A l’origine du Delta Frat’éternité, nous étions six étudiants plus ou moins sensibles aux enjeux humanitaires, qui voyaient dans ce projet extra-académique l’opportunité de matérialiser pour certains et d’approfondir pour d’autres la notion d’engagement associatif, qui nous est cher.
Nous avons, tout au long de l’année, traduit cet engagement, dans la réalisation du partenariat créée avec l’association Malgache Frat’éternité qui mène, chaque année depuis 2006, des missions humanitaires locales (reconstruction d’un établissement scolaire, rénovation d’infrastructures routières,…) afin d’améliorer à terme, les conditions de vie des plus démunis.
L’objectif de notre Delta était double, il consistait d’une part à faire la promotion de l’association et de ses actions, et d’autre part à soutenir la construction d’un établissement d’accueil pour les Filles-mères à Madagascar.
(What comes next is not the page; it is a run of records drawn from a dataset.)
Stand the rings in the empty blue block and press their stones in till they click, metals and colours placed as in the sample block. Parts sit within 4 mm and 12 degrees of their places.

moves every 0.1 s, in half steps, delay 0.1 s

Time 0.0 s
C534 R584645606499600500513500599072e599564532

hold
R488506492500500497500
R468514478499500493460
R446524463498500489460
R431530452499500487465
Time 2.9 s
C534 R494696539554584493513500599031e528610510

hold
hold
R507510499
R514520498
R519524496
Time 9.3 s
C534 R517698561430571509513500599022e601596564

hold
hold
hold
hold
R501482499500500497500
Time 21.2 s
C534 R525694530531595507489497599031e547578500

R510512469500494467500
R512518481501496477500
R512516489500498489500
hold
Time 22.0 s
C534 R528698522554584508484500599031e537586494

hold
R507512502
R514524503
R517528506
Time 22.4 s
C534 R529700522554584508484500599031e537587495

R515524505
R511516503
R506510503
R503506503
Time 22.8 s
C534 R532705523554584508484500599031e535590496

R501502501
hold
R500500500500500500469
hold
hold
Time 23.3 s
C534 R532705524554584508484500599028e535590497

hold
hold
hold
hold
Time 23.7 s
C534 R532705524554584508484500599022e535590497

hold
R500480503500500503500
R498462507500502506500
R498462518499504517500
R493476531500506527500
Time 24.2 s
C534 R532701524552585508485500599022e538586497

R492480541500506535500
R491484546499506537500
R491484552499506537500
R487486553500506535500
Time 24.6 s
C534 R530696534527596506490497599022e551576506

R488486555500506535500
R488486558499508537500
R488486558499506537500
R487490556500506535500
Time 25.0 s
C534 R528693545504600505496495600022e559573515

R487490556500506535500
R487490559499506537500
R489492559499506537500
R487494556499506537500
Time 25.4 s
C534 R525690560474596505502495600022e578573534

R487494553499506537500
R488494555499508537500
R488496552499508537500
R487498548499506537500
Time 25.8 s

Pour développer la communication de l’association, nous avons créé leur site internet www.frat-eternite.org, tenu diverses conférences au collège Sainte Marie de Nevers, ainsi qu’au Rotary Club ou encore à l’ESC.
Notre implication dans la construction de l’établissement d’accueil pour les filles-mères s’est quant à elle traduite par la récolte de fonds. Nous avons jusqu’à présent levé 1500 euros pour Frat’éternité, à travers l’organisation d’une journée sportive avec les collégiens de Sainte Marie de Nevers le 16 mars, ainsi que la réalisation d’actions ponctuelles, ou encore par divers appels au don.
Ce projet que nous soutenons est destiné à la réinsertion sociale des jeunes mères Malgaches dans environnement adéquat à leur situation et celle de leurs enfants, c’est-à-dire au sein d’une structure stable, sur mesure, et porteuse d’avenir. Du fait de la nature matriarcale de la société traditionnelle malgache, et de l’extrême pauvreté de sa population, beaucoup de ses filles-mères sont exclues de leur sphère familiale, livrées à elles-mêmes et marginalisées avec leur enfant. Ainsi, l’établissement d’accueil qui verra prochainement le jour à Alasora, prévoit des programmes de formation à différents métiers, destiné à rompre le cycle dramatique qui insère ces femmes dans la misère, qui les poussent parfois au tourisme sexuel et qui peut les conduire à des actes de désespoir.
Notre projet, indépendamment de son ampleur et de l’impact qu’il aura, s’inscrit dans une dynamique d’ouverture, d’altruisme, et de responsabilité, qui se résume dans ce leitmotiv de l’Abbé Pierre : « C'est quand chacun d'entre nous attend que l'autre commence qu'il ne se passe rien ».